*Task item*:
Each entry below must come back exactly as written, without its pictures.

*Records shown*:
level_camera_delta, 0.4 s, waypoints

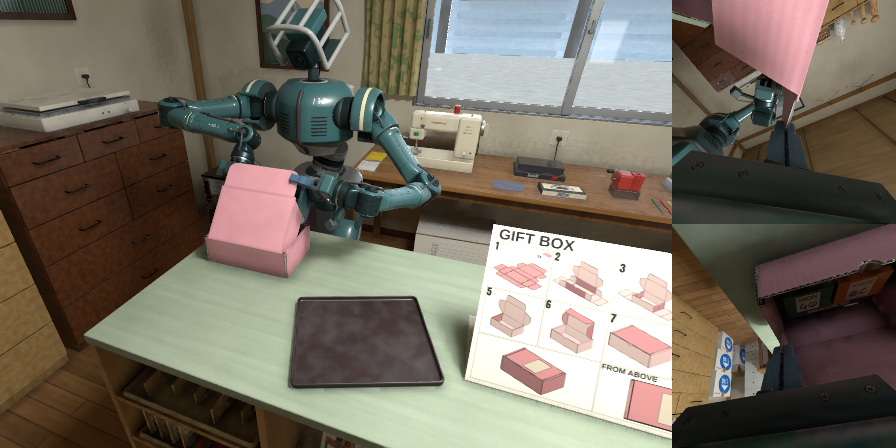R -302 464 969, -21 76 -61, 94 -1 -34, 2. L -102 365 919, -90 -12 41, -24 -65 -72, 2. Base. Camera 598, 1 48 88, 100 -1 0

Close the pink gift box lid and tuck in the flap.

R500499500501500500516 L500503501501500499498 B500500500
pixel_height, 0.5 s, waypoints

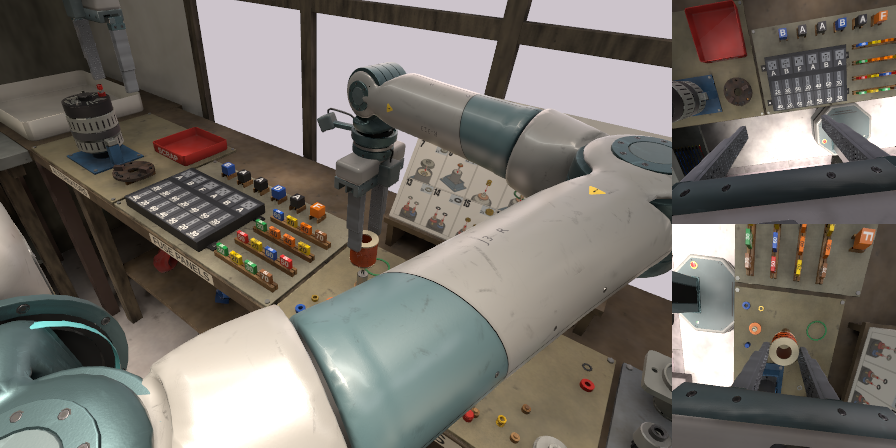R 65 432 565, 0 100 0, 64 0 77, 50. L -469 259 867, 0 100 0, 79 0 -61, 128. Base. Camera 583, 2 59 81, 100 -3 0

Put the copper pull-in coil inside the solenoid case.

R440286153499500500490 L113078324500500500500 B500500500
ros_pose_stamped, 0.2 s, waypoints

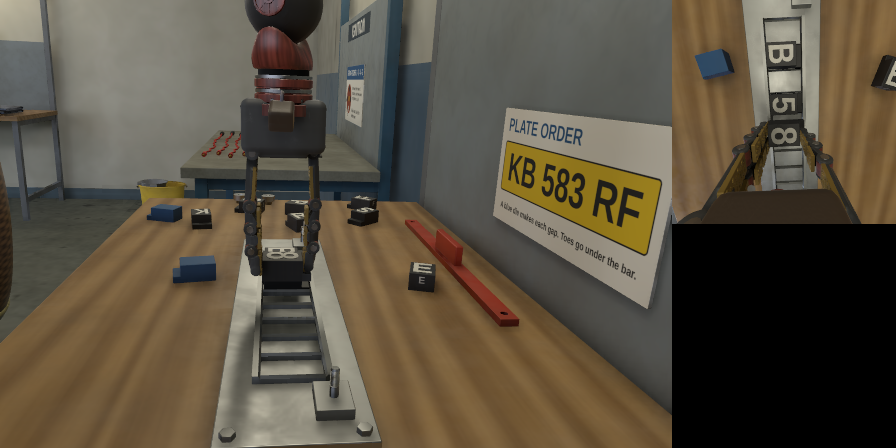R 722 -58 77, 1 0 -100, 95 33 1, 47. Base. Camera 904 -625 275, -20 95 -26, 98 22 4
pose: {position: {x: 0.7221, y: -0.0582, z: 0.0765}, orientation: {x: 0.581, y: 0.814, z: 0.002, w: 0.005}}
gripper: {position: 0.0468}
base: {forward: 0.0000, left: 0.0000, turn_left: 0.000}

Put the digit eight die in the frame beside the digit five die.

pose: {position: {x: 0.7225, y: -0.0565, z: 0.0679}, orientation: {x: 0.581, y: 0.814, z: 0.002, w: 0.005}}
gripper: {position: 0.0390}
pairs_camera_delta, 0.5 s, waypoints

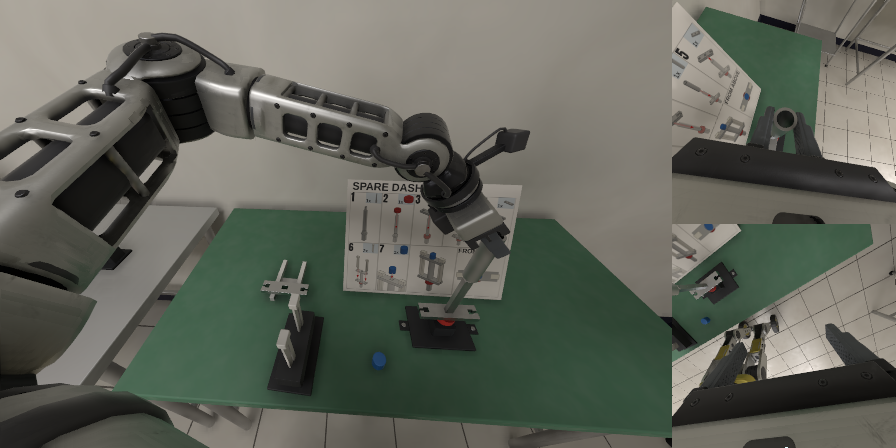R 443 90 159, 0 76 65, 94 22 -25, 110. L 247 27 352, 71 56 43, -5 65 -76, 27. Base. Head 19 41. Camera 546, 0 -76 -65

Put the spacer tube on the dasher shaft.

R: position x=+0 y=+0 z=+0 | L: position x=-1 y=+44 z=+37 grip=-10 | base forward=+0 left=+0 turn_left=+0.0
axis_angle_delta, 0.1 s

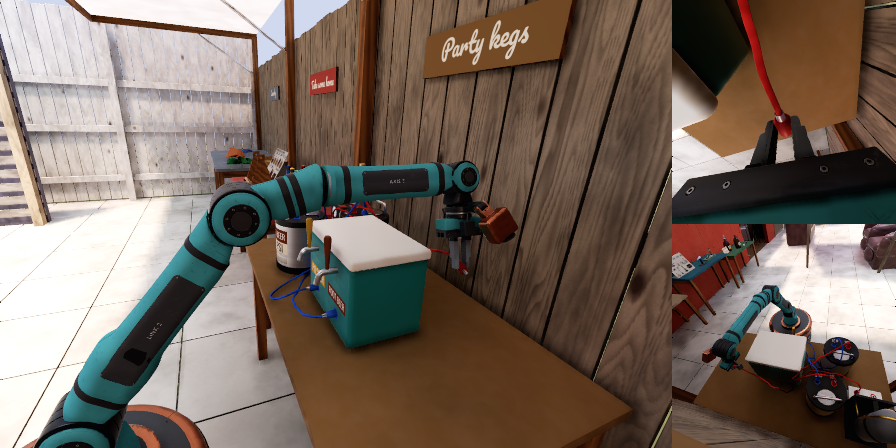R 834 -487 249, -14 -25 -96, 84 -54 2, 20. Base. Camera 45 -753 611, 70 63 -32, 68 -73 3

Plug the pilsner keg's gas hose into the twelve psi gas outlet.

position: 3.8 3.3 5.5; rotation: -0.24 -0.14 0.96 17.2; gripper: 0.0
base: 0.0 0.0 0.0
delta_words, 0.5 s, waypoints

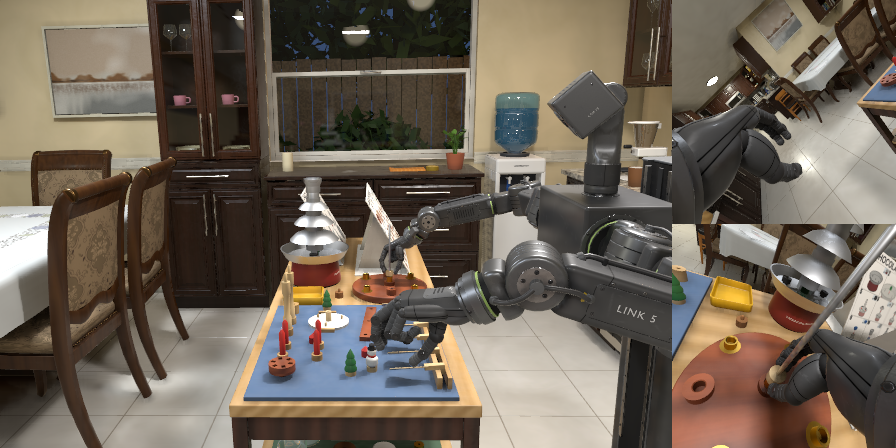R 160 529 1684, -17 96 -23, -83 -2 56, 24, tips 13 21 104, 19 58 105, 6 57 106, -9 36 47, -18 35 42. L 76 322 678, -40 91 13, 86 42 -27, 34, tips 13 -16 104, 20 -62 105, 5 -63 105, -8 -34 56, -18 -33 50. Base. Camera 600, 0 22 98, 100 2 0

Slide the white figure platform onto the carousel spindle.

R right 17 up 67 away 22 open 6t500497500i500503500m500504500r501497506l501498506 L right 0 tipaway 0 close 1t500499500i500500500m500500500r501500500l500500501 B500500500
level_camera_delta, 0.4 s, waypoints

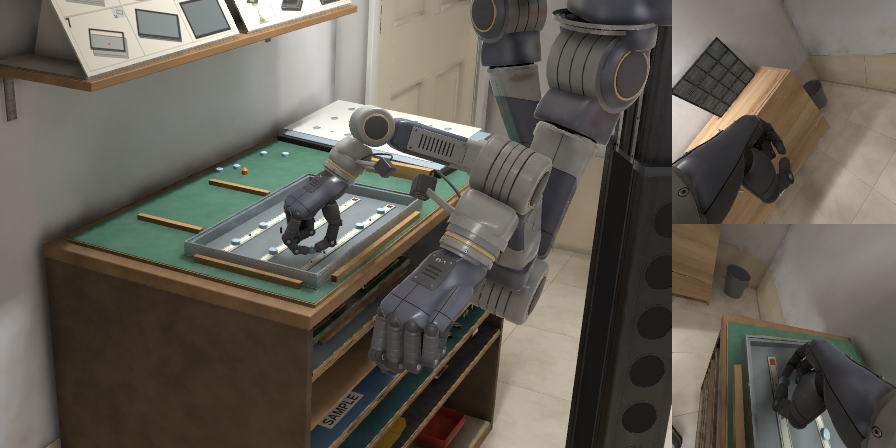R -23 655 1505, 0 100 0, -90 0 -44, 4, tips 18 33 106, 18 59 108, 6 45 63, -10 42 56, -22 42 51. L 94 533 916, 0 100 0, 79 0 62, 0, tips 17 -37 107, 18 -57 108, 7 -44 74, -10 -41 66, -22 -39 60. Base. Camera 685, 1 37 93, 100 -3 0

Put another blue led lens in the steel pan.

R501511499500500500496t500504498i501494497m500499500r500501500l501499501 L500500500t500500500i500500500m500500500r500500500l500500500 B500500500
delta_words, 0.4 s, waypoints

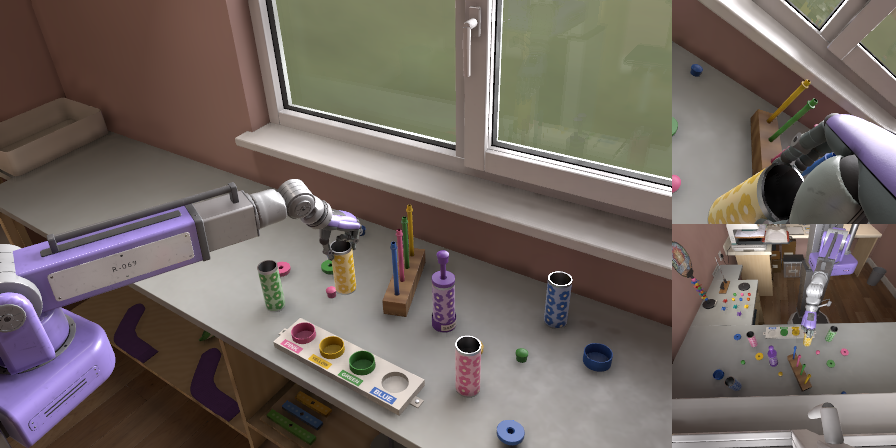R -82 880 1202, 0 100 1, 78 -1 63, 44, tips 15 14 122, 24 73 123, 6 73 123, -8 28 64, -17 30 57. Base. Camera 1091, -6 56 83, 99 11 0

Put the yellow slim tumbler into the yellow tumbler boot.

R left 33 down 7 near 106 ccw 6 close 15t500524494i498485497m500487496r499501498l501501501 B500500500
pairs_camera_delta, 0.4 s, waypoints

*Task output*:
level_camera_delta, 0.4 s, waypoints

R -302 464 969, -21 76 -61, 94 -1 -34, 2. L -102 365 919, -90 -12 41, -24 -65 -72, 2. Base. Camera 598, 1 48 88, 100 -1 0

Close the pink gift box lid and tuck in the flap.

R500499500501500500516 L500503501501500499498 B500500500
pixel_height, 0.5 s, waypoints

R 65 432 565, 0 100 0, 64 0 77, 50. L -469 259 867, 0 100 0, 79 0 -61, 128. Base. Camera 583, 2 59 81, 100 -3 0

Put the copper pull-in coil inside the solenoid case.

R440286153499500500490 L113078324500500500500 B500500500
ros_pose_stamped, 0.2 s, waypoints

R 722 -58 77, 1 0 -100, 95 33 1, 47. Base. Camera 904 -625 275, -20 95 -26, 98 22 4
pose: {position: {x: 0.7221, y: -0.0582, z: 0.0765}, orientation: {x: 0.581, y: 0.814, z: 0.002, w: 0.005}}
gripper: {position: 0.0468}
base: {forward: 0.0000, left: 0.0000, turn_left: 0.000}

Put the digit eight die in the frame beside the digit five die.

pose: {position: {x: 0.7225, y: -0.0565, z: 0.0679}, orientation: {x: 0.581, y: 0.814, z: 0.002, w: 0.005}}
gripper: {position: 0.0390}
pairs_camera_delta, 0.5 s, waypoints

R 443 90 159, 0 76 65, 94 22 -25, 110. L 247 27 352, 71 56 43, -5 65 -76, 27. Base. Head 19 41. Camera 546, 0 -76 -65

Put the spacer tube on the dasher shaft.

R: position x=+0 y=+0 z=+0 | L: position x=-1 y=+44 z=+37 grip=-10 | base forward=+0 left=+0 turn_left=+0.0
axis_angle_delta, 0.1 s

R 834 -487 249, -14 -25 -96, 84 -54 2, 20. Base. Camera 45 -753 611, 70 63 -32, 68 -73 3

Plug the pilsner keg's gas hose into the twelve psi gas outlet.

position: 3.8 3.3 5.5; rotation: -0.24 -0.14 0.96 17.2; gripper: 0.0
base: 0.0 0.0 0.0
delta_words, 0.5 s, waypoints

R 160 529 1684, -17 96 -23, -83 -2 56, 24, tips 13 21 104, 19 58 105, 6 57 106, -9 36 47, -18 35 42. L 76 322 678, -40 91 13, 86 42 -27, 34, tips 13 -16 104, 20 -62 105, 5 -63 105, -8 -34 56, -18 -33 50. Base. Camera 600, 0 22 98, 100 2 0

Slide the white figure platform onto the carousel spindle.

R right 17 up 67 away 22 open 6t500497500i500503500m500504500r501497506l501498506 L right 0 tipaway 0 close 1t500499500i500500500m500500500r501500500l500500501 B500500500
level_camera_delta, 0.4 s, waypoints

R -23 655 1505, 0 100 0, -90 0 -44, 4, tips 18 33 106, 18 59 108, 6 45 63, -10 42 56, -22 42 51. L 94 533 916, 0 100 0, 79 0 62, 0, tips 17 -37 107, 18 -57 108, 7 -44 74, -10 -41 66, -22 -39 60. Base. Camera 685, 1 37 93, 100 -3 0

Put another blue led lens in the steel pan.

R501511499500500500496t500504498i501494497m500499500r500501500l501499501 L500500500t500500500i500500500m500500500r500500500l500500500 B500500500
delta_words, 0.4 s, waypoints

R -82 880 1202, 0 100 1, 78 -1 63, 44, tips 15 14 122, 24 73 123, 6 73 123, -8 28 64, -17 30 57. Base. Camera 1091, -6 56 83, 99 11 0

Put the yellow slim tumbler into the yellow tumbler boot.

R left 33 down 7 near 106 ccw 6 close 15t500524494i498485497m500487496r499501498l501501501 B500500500
pairs_camera_delta, 0.4 s, waypoints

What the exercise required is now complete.